兄が、働きながら高卒認定試験の勉強をしていることを知っている。いずれ夜間にでも大学に通いたいと思っていることも。だから、今兄が働いて得ている給料はそのために使ってほしいと思っている。
 あの家から追い出されるなんてことがある日までは、私は私で兄の世話にならずにいたい。
 兄が本当は優秀だったってことを知っている。
 二年前のあの日、兄が叔母の家を出て高校を辞めたと知った時は、ショックだった。詳しい事情は教えてくれなかったけれど、どうして兄のような人が高校を辞めなくてはならないのかと、自分のことのように悔しかった。

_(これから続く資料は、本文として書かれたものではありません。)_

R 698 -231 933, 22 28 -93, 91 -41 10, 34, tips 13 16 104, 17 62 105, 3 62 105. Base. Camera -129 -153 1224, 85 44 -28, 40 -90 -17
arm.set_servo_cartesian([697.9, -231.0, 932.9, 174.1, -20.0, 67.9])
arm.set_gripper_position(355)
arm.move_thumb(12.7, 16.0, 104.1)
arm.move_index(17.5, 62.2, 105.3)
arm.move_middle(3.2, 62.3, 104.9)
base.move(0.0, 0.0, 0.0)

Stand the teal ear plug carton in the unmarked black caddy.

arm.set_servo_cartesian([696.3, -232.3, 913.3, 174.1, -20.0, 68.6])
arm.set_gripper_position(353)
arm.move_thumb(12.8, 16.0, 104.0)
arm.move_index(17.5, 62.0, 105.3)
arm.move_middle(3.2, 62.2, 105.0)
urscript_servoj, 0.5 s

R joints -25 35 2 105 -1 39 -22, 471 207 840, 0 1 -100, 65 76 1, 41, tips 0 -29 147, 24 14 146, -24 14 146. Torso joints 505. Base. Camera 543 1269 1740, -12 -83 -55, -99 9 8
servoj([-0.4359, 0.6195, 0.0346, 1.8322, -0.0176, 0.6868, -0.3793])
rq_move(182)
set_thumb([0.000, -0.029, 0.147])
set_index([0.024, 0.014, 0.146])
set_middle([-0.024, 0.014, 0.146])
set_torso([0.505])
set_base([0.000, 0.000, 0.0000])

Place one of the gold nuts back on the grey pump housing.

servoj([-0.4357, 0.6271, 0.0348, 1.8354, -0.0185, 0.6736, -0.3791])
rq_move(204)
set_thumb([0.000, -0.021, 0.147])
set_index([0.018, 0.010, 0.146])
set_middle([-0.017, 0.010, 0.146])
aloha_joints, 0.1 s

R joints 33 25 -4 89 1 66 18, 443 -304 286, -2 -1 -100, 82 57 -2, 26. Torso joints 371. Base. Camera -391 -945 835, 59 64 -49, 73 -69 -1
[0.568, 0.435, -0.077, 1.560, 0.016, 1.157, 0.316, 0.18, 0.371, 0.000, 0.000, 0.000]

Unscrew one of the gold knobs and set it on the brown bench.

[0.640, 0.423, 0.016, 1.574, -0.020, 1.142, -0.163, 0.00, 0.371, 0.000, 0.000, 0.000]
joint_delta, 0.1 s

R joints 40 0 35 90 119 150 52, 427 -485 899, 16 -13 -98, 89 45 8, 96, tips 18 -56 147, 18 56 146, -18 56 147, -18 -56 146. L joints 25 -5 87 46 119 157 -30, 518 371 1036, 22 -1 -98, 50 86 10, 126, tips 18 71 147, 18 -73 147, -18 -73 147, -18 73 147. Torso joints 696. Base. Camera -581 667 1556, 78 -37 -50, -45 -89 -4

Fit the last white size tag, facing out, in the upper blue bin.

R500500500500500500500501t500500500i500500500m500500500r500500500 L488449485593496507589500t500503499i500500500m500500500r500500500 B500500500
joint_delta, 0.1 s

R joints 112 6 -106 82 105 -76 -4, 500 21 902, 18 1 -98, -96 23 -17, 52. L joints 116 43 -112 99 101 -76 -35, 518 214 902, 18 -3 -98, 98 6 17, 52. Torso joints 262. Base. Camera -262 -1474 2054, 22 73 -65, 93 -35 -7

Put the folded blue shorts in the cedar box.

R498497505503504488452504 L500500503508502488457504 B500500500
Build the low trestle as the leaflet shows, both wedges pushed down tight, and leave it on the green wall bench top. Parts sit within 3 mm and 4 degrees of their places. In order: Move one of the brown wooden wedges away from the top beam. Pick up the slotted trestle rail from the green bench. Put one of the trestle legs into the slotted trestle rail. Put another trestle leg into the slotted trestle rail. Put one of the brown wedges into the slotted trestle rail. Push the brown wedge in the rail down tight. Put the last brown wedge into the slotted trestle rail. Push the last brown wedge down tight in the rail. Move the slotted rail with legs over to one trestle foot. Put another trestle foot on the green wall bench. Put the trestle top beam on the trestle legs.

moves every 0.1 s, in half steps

「お兄ちゃんはいろいろ考え過ぎなんだと思う。そんなんじゃ、禿げちゃうよ」
「ったく、おまえって奴は……。まあいい。俺はまだ諦めたわけじゃないからな」

やっとこの話を終わりにしてくれるらしい。そのことに、心からホッとする。

「それでだけど、来月、メイの誕生日だよな? その日空けとけよ」
「誕生日って、来週だよね? また会うの?」

本当は、飛び上がるほど嬉しい。

「なんだよ、その言い方。兄貴との約束なんかより、もう友達と会う方がいいのか?」

二十歳の大人なのに、子供のように拗ねた兄の表情が、なんだか可愛い。

「友達とは限らないでしょ? 私だってもう高校生だし」

兄との約束より優先したい人なんて私にはいない。それでも、そんなことを言って兄を試してみたくなる。試したくなる理由は分からない。

「男か? まあ、それなら兄貴の出る幕じゃないな」

顔色一つ変えない。兄は兄のままだった。そのことに、何故か痛みを覚える。

「仕方ないから、私にくらいしか会う人のいないお兄ちゃんのためにその日あけとくよ」

その痛みを隠すように笑ってみせた。

「偉そうに……」

そう言いながらも、兄の顏は嬉しそうだ。

また今年も誕生日を兄が祝ってくれる――。

私がこんな風に明るくなれたのは、私の暮らす環境が変わったからだけじゃない。兄が、私のそばにいてくれるようになったから。会いたいと思う時に会えるようになったからだ。多少の辛さも耐えられる。我慢だってできた。

 だからだったのか。少し、気が緩んでしまっていたからか。兄と会えることにばかり気を取られて、見えなくなっていたのか。ここ最近穏やかに暮らせていたからと油断して浮かれていた私に、罰がくだったのだろうか。

おまえにはそんな生活似合わない、とでも言うようにーー。


私の誕生日。その日に、酷い悪夢が私を襲った。